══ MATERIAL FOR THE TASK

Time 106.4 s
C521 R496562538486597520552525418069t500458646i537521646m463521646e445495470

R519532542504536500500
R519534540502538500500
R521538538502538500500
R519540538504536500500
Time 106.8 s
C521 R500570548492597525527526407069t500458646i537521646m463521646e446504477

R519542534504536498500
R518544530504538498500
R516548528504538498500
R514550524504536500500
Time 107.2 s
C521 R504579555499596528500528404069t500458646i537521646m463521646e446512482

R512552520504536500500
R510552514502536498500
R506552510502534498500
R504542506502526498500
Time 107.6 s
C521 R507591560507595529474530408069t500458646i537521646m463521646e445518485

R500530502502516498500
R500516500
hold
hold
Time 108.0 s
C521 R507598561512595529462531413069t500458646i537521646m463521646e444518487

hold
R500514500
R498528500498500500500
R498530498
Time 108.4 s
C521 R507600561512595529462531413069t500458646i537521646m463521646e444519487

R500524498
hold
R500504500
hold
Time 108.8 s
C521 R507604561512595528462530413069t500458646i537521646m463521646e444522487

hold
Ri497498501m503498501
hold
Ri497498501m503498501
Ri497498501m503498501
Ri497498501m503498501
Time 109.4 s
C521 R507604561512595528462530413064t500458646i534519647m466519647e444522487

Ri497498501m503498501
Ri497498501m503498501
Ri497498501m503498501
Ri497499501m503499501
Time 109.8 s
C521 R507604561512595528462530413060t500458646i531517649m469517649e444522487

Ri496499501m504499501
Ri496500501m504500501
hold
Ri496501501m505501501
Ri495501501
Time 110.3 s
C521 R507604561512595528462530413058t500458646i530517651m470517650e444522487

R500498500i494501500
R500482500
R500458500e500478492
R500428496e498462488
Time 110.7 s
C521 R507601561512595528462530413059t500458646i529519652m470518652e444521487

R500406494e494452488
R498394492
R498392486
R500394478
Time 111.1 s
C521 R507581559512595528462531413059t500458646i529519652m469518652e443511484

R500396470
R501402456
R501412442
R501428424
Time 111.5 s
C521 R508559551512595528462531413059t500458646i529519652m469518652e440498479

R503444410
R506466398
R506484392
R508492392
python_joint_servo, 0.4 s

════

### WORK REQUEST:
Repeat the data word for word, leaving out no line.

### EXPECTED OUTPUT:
Time 106.4 s
C521 R496562538486597520552525418069t500458646i537521646m463521646e445495470

R519532542504536500500
R519534540502538500500
R521538538502538500500
R519540538504536500500
Time 106.8 s
C521 R500570548492597525527526407069t500458646i537521646m463521646e446504477

R519542534504536498500
R518544530504538498500
R516548528504538498500
R514550524504536500500
Time 107.2 s
C521 R504579555499596528500528404069t500458646i537521646m463521646e446512482

R512552520504536500500
R510552514502536498500
R506552510502534498500
R504542506502526498500
Time 107.6 s
C521 R507591560507595529474530408069t500458646i537521646m463521646e445518485

R500530502502516498500
R500516500
hold
hold
Time 108.0 s
C521 R507598561512595529462531413069t500458646i537521646m463521646e444518487

hold
R500514500
R498528500498500500500
R498530498
Time 108.4 s
C521 R507600561512595529462531413069t500458646i537521646m463521646e444519487

R500524498
hold
R500504500
hold
Time 108.8 s
C521 R507604561512595528462530413069t500458646i537521646m463521646e444522487

hold
Ri497498501m503498501
hold
Ri497498501m503498501
Ri497498501m503498501
Ri497498501m503498501
Time 109.4 s
C521 R507604561512595528462530413064t500458646i534519647m466519647e444522487

Ri497498501m503498501
Ri497498501m503498501
Ri497498501m503498501
Ri497499501m503499501
Time 109.8 s
C521 R507604561512595528462530413060t500458646i531517649m469517649e444522487

Ri496499501m504499501
Ri496500501m504500501
hold
Ri496501501m505501501
Ri495501501
Time 110.3 s
C521 R507604561512595528462530413058t500458646i530517651m470517650e444522487

R500498500i494501500
R500482500
R500458500e500478492
R500428496e498462488
Time 110.7 s
C521 R507601561512595528462530413059t500458646i529519652m470518652e444521487

R500406494e494452488
R498394492
R498392486
R500394478
Time 111.1 s
C521 R507581559512595528462531413059t500458646i529519652m469518652e443511484

R500396470
R501402456
R501412442
R501428424
Time 111.5 s
C521 R508559551512595528462531413059t500458646i529519652m469518652e440498479

R503444410
R506466398
R506484392
R508492392
python_joint_servo, 0.4 s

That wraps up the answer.